8 milyon seçmen kayıp
CHP 1989’dan beri ilk defa iktidara bu kadar yakın. Türkiye siyasetinin kaderini ise sandığa gitmeyen bu 8 milyona yakın insanın başlattığı protestonun ne ölçüde kalıcı olacağı meselesi belirleyecek.
AKP’nin yerel seçim yenilgisi tarihin en büyük seçmen protestosu sayesinde mümkün hale geldi. Önce rakamlara bakalım. 2019 Yerel Seçiminde 48 milyon 350 bin oy kullanıldı. Bunların 46 milyon 400 bini geçerli sayıldı. Seçimlere katılım oranı yüzde 84,6 olarak gerçekleşti. 2023 milletvekili Genel Seçimlerinde 54 milyon 400 bini geçerli olmak üzere 55 milyon 800 bin oy kullanıldı. Katılım oranı yerel seçimlere göre daha da artarak yüzde 87y’e ulaştı. 31 Mart akşamı ise büsbütün farklı bir tabloyla karşı karşıya kaldık. Sandığa sadece 48 milyon 150 bin seçmen gitti. 46 milyon geçerli oya karşılık katılım oranı yüzde 78’de kaldı.

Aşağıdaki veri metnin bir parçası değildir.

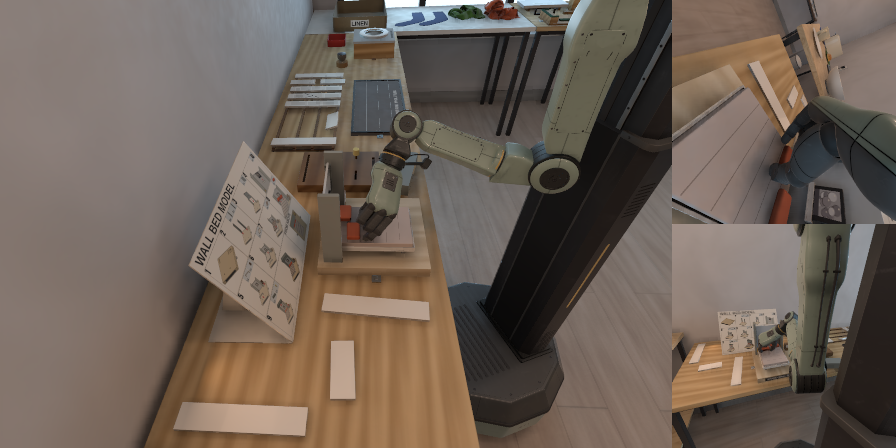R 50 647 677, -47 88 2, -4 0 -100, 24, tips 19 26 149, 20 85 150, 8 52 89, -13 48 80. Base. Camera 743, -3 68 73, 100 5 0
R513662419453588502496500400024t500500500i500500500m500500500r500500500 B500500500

Bu rakamlarda açık bir şekilde gösteriyor ki 2024 Yerel Seçimlerinde kullanılan oy sayısı 5 yıl önceki yerel seçimin bile altında. 10 ay önceki genel seçimle karşılaştırıldığında ise 8 milyona yakın (tam olarak 7 milyon 650 bin) seçmenin sandığa gitmediği görülüyor. Bu katılım oranı 2004 Yerel Seçimlerini saymazsak en düşük rakam. Eldeki tablo karşısında açıkça şu soru sorulmalı: Bu 7 milyonu aşkın seçmen nerede? Her bir ile ve tek tek bütün partilere bakmak gerekiyor şüphesiz ki. Mikro bir seçim analizi yolumuzu açacaktır. Ancak ortada kimsenin inkar edemeyeceği ölçüde net bir tablo var: AKP ve MHP toplamda 18 milyon 500 bin oya gerilemiş durumda. Oysa bu iki parti son genel seçimde 27 milyon oy almıştı. İktidar bloğu toplam oylarının yaklaşık üçte birini kaybetti. Cumhur İttifakı'nın yaşadığı şey siyasal sosyolojik bir çöküştür.
Yeni bir siyasal denklemin kurulmasını zorunlu hale getiren şey ise hükümetin ekonomi politiğiyle yakından ilgili. Son genel seçimde ekonomik krizden çıkışı vaadi vermişti Başkan Erdoğan. Ancak Şimşek’in neo-liberal tercihleri nedeniyle ekonomi daha da baskılandı. İnsanların geçinemediği, kredi ve kredi kartı borçlarının patladığı, orta sınıfın bile yeni ev ve araba alamadığı bir ülke haline geldi Türkiye. Özellikle emekliler tam bir yıkım yaşadı. Erdoğan’ın seçimi çevirebilmek için yapabileceği şeylerden biri ek zamdı. Ancak o da gerçekleşmedi. Milyonlarca insan, daha düne kadar Erdoğan’a oy vermiş kitleler bu nedenle sandığa gitmedi.
Tabii bir de DEM faktörü var. DEM’in hemen tüm illerde CHP’ye karşı aday çıkarması AKP’yi umutlandırdı. Genel seçimlerdeki başlıca propaganda söylemi, yani ana muhalefetin PKK ile iş tuttuğu tezi yoğun bir şekilde kullanılmadı. Bu durum da Anadolu’daki çözülmeyi hızlandırdı.
Peki, bundan sonra ne olacak? CHP 1989’dan beri ilk defa iktidara bu kadar yakın. Türkiye siyasetinin kaderini ise sandığa gitmeyen bu 8 milyona yakın insanın başlattığı protestonun ne ölçüde kalıcı olacağı meselesi belirleyecek.
*Artvin Çoruh Üniversitesi, Sosyoloji Bölümü.